Comparing fresh and used grease penetration allows certain conclusions to be drawn. For example, if the used grease has become softer and therefore has a higher penetration number than the fresh grease, it may have mixed with another grease or been contaminated by water or another liquid. The grease may also have been mechanically sheared and loaded.
A significant drop in the penetration number indicates that the grease may have been bled by excessively strong vibrations or that high temperatures may have resulted in oil separation. High levels of pressure in the central lubrication system may have also disturbed the balance between the base oil and the thickener.
The National Lubricating Grease Institute (NLGI)
divides greases into classification
groups based on their consistency.
Investigating sulfate ash is a process used to identify inorganic levels in organic samples. This is achieved by heating the sample to temperatures of 775 degrees C. At this temperature, the organic elements in the samples “combust.” All that remains are ashes consisting of metallic oxides (soap, additives, etc.) and impurities. By smoking this with concentrated sulfuric acid, the oxides in the ashes are transformed into sulfates. The weight of the remains is then recorded.
If the proportion of sulfate ashes in the used grease has increased in comparison to the fresh grease, this is a clear indication of impurities and/or wear. If the metal values established by AES are consulted at this stage, the cause of the weight increase can be clarified. High levels of iron and chromium point to wear, while increased proportions of silicon and calcium hint at impurities.
The weight of the sulfate ash is affected by metallic abrasion from bearing wear, hard impurities such as silicon (dust), levels of solid lubricants like molybdenum disulfide, metal organic extreme-pressure additives, and other metal soaps and inorganic thickeners from other greases with which they have mixed.

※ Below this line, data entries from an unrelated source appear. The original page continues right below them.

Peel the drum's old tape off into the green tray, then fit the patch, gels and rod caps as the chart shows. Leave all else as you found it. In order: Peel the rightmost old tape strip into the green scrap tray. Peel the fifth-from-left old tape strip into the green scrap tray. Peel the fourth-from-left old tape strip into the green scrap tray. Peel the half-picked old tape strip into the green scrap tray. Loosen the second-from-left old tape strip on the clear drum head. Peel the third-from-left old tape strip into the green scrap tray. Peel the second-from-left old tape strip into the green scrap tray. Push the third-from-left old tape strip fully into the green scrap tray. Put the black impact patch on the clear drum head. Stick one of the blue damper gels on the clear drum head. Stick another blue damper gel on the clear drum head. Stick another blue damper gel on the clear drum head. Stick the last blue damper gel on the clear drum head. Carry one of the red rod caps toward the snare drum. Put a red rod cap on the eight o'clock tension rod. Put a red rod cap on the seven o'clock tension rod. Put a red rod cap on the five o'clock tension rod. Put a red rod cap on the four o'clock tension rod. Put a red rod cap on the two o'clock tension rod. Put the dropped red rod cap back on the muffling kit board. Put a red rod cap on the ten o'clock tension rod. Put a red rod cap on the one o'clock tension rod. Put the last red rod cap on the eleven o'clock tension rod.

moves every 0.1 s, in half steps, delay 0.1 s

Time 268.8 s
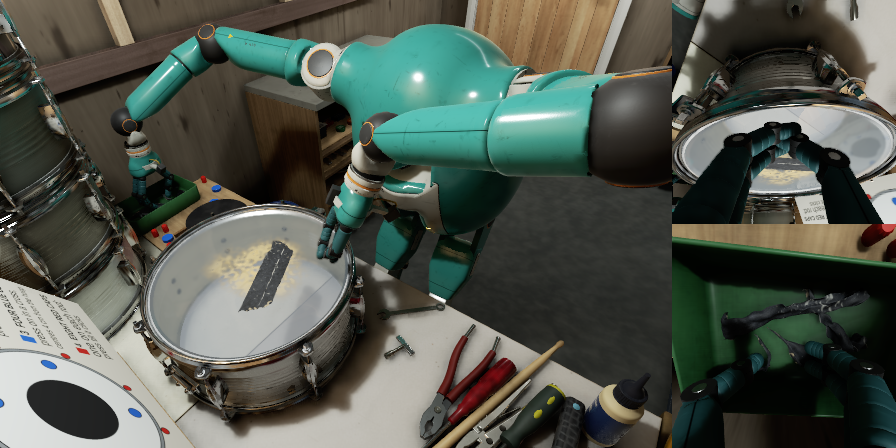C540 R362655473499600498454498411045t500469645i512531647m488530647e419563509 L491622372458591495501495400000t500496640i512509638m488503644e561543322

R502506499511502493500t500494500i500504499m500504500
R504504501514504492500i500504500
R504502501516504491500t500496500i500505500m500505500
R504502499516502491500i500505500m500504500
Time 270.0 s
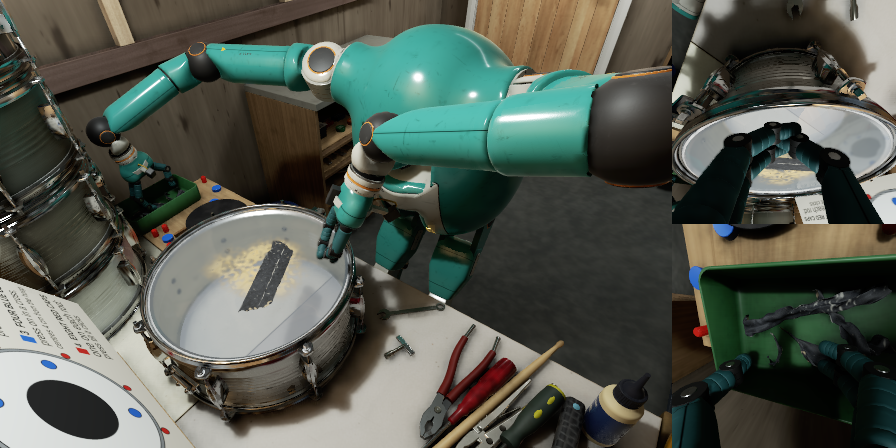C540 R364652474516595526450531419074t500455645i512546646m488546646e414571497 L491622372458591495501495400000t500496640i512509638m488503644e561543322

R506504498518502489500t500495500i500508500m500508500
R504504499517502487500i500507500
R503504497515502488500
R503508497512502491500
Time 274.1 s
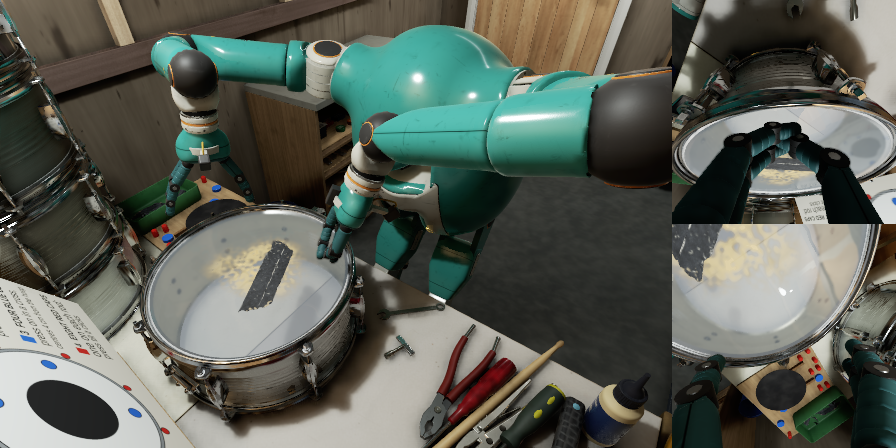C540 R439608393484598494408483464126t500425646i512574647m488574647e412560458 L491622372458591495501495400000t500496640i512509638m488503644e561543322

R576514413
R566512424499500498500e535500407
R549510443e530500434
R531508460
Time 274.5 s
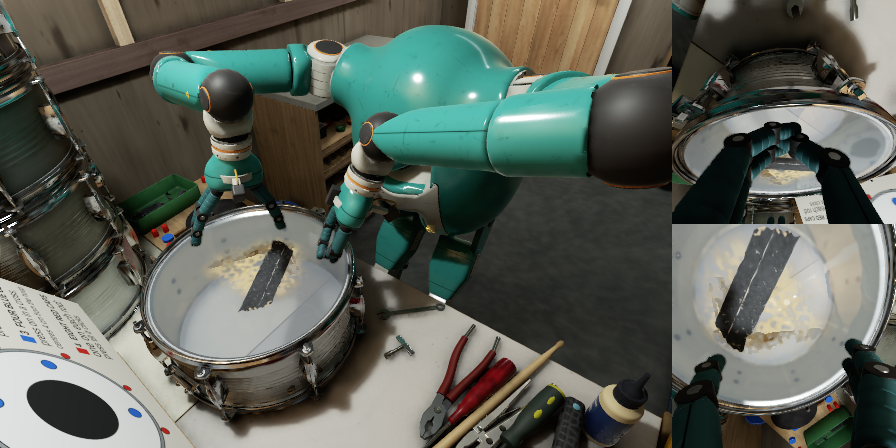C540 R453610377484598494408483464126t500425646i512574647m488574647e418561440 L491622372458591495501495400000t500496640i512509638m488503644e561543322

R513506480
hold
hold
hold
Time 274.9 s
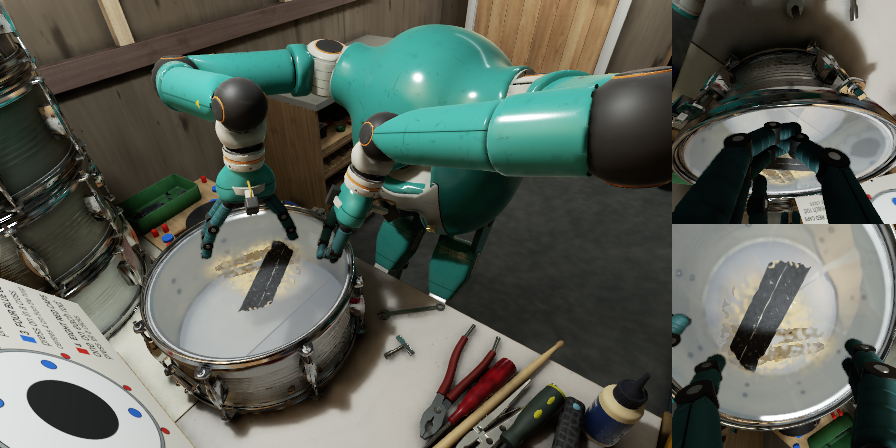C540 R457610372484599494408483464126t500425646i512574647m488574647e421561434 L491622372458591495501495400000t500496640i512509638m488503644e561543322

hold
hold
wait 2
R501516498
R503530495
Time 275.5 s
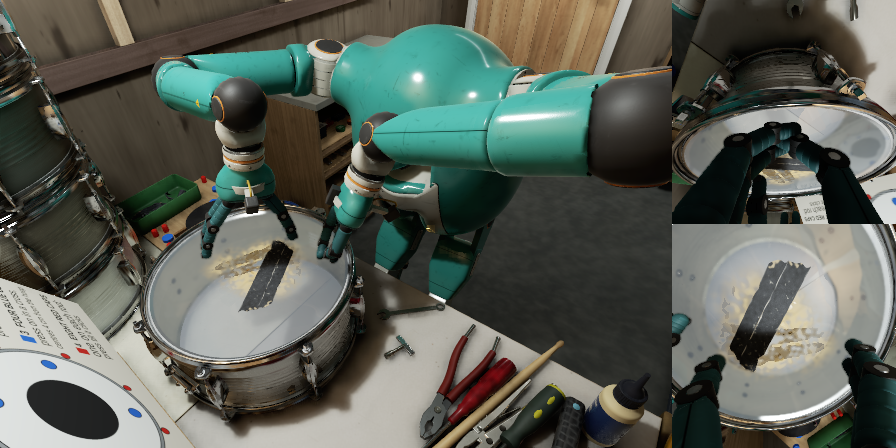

A rheometer is used to measure a grease’s visible viscosity at different temperatures. For this purpose, a small amount of grease is placed on a temperature-controlled plate. The plate-based testing cone, which develops a gap between the upper and the lower plates, moves onto the film of grease. The force between the plates and the cone is measured as dynamic viscosity, which for grease is also called “shear viscosity.”
The stability after the shearing, which assesses characteristics such as a grease’s deformability, can be described in terms of apparent viscosity. The rheometer provides the shear viscosity at the beginning and end of the testing procedure and displays the shear viscosity decrease in terms of percentage.
By using the index and comparing with different fresh greases or through trend analyses, you can determine the lower temperature limit at which the grease can be used, whether the grease is suitable for high rotation speeds and whether it is acceptable for specific types of bearings.
As temperatures rise, greases behave differently than edible fats. They do not melt like butter or coconut oil when warmed but hardly change at all as the temperature rises because the thickener holds the base oil firm. Only when the thickener’s critical temperature has been reached does the soap structure dissolve.
To establish the dropping point, a grease sample is warmed in the testing device until liquid drops fall to the bottom of the test tube through an opening in a nipple. Gel- or powder-based greases, which are measured at temperatures of more than 300 degrees C, are considered as not having a dropping point.
Establishing a grease’s dropping point
There will not always be a correlation between a grease’s dropping point and its maximum operating temperature. Of course, the permissible temperature is always less than the dropping point value. Along with the thickener, the oil type will dictate a grease’s maximum operating temperature.
A lower dropping point of a used grease in comparison to a fresh grease may be caused by greases with different thickeners mixing together, the grease containing water or other foreign fluids, or the grease shearing into small particles under extreme loads.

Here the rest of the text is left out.